No  empece,  sólo es hasta el petitum  final  del  libelo donde de modo  específico  concreta  la solicitud, pudiéndose establecer que el actor alberga  pretensiones  diferentes,  aunque  también de modo incomprensible, en relación  con  cada una de las figuras pretextadas. Así, depreca con carácter principal,  la  casación  “total”  del  fallo  para  absolver  por  duda  probatoria y,  subsidiariamente,  la  casación  “parcial”  respecto  de  cada  uno  de los  tópicos  enunciados,  de  forma conjunta porque su defendido actuó amparado en  las  aludidas  causales  6,  7 y 9 del aludido artículo 32 del Código Penal, e  independientemente  porque  procedió  bajo  las  “exonerantes”  de la ira e  intenso    dolor   y   exceso   en   el   estado   de   necesidad   “tal  como  lo  señala  el  inciso  segundo  del  numeral 7, del  artículo 32 del C.P.”.   

En  primer  lugar,  no  se  entiende  cómo  persigue  la  casación  “parcial”  del  fallo  impugnado  cuando invoca las  causales  eximentes  de  responsabilidad  penal  de  los  numerales 6, 7 y 9 del  artículo  32  del C.P. respecto de los dos homicidios por los que se ha acusado  a  su  defendido.  Resulta  claro  que  si  estas  circunstancias  determinan la  “ausencia    de    responsabilidad”,  cada  una  de ellas, en caso de demostrarse, determinarían, como  quiera  que  el  actor las hace extensivas, se repite, a los dos delitos por los  que  se  acusa  al procesado, a la casación “total” y no parcial del fallo.   

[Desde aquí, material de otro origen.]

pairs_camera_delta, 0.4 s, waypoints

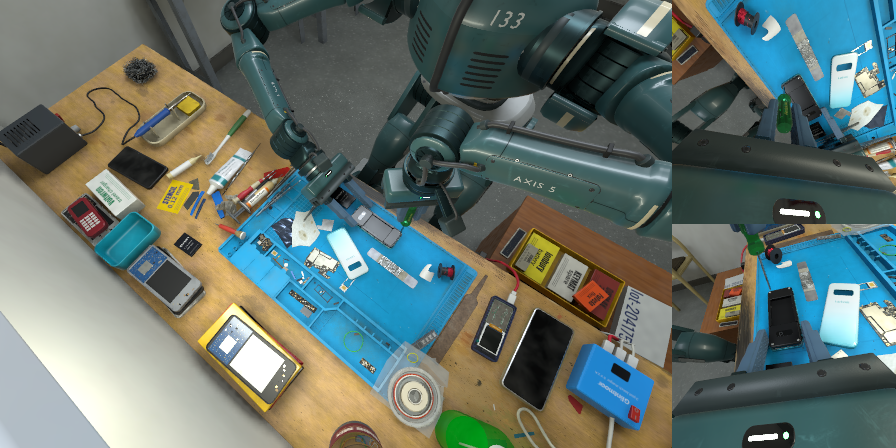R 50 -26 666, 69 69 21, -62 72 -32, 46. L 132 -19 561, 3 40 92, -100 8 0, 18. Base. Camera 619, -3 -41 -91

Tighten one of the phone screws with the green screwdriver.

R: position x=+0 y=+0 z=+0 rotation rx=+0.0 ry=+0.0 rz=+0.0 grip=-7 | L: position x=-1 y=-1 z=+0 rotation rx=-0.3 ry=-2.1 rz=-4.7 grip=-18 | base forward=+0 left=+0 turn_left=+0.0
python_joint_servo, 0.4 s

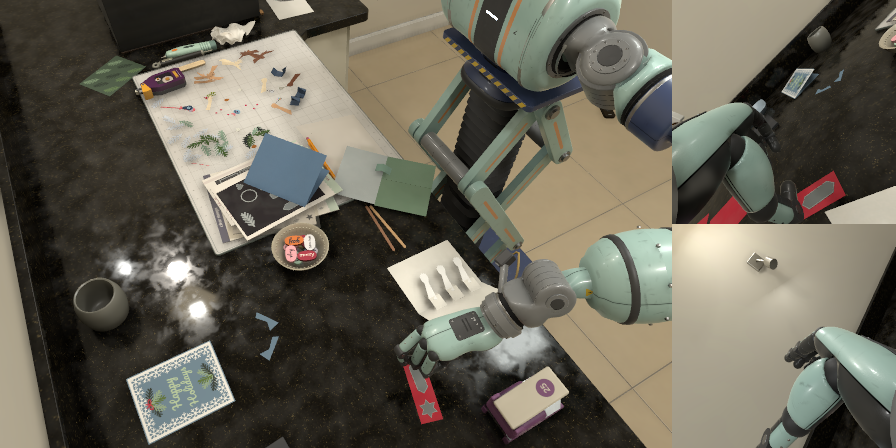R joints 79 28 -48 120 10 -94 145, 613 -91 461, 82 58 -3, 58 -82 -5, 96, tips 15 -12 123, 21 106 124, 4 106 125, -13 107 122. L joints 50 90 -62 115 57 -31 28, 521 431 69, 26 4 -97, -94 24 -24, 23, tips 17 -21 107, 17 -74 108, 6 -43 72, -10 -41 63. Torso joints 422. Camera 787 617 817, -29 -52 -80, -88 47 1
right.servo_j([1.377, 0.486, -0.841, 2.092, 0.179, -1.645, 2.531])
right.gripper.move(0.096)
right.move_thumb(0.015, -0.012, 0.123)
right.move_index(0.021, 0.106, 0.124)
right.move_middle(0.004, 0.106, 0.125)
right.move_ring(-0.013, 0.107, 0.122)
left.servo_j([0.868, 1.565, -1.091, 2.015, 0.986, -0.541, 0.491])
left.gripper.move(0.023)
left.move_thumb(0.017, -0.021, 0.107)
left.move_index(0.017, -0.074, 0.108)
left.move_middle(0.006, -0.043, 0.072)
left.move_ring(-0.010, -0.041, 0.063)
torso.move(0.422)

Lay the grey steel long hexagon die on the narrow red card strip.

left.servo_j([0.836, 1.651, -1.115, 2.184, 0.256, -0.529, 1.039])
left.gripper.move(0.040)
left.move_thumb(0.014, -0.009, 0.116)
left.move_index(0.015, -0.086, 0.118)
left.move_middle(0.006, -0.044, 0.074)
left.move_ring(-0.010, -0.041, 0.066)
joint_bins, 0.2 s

En  segundo  orden,  y  aunque  en ello sí  acierta  el  libelista  al  peticionar  la  casación  parcial  de  la sentencia  confutada,  tampoco  se comprende cómo puede derivar efectos de exoneración de  responsabilidad  penal -error que es recurrente en la demanda- a la figura de la  ira  e  intenso  dolor  del  artículo  57  del C.P. y al exceso en el estado de  necesidad,  conforme  al  inciso  segundo  del  numeral séptimo del multicitado  artículo  32  del  mismo ordenamiento, cuando es evidente que la primera es una  atemperante  del  juicio  de  responsabilidad  y  la  segunda prevé un grado de  reproche  punitivo  también  atenuado  para  quien  amparado en una eximente se  excede  en su ejercicio, esto es, ninguna de las dos conlleva el efecto indicado  por el actor.   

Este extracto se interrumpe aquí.